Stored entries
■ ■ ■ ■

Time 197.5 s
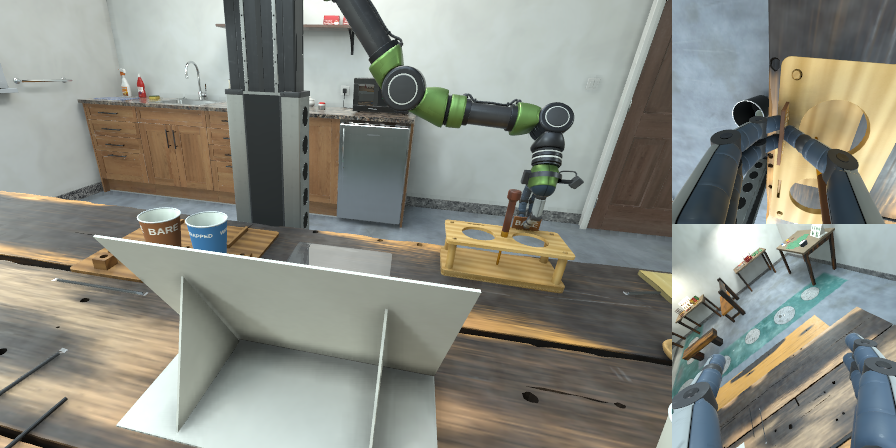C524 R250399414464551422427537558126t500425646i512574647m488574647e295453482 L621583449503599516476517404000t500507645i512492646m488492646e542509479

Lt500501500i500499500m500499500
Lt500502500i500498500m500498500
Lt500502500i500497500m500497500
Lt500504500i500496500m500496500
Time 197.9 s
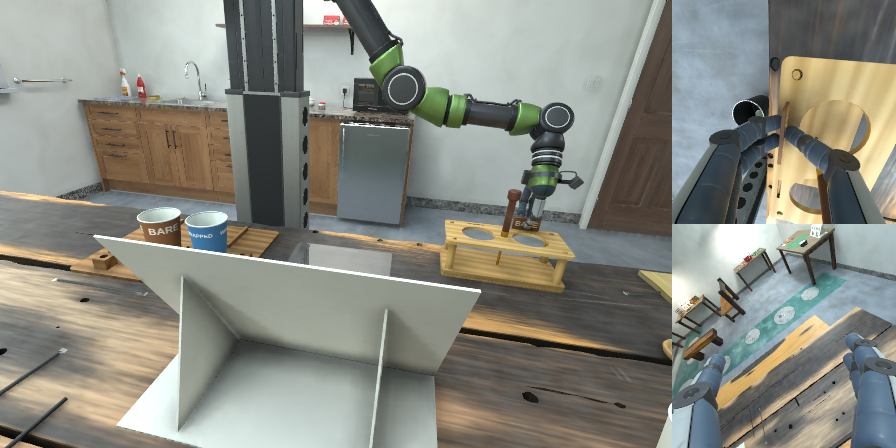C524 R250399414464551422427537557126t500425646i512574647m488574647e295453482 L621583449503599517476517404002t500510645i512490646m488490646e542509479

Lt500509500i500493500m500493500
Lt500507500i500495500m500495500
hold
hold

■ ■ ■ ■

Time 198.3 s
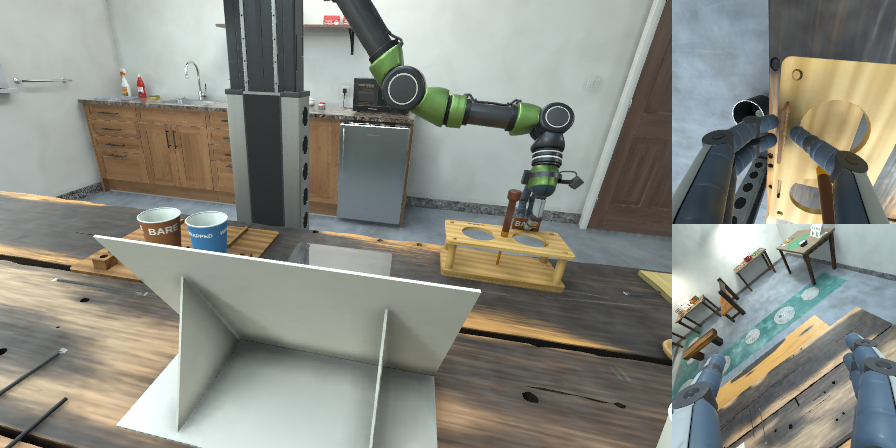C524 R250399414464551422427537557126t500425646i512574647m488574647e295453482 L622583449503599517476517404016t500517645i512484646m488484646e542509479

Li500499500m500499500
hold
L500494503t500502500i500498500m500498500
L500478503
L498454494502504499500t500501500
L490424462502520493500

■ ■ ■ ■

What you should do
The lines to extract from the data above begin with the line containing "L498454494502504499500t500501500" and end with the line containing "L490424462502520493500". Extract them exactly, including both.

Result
L498454494502504499500t500501500
L490424462502520493500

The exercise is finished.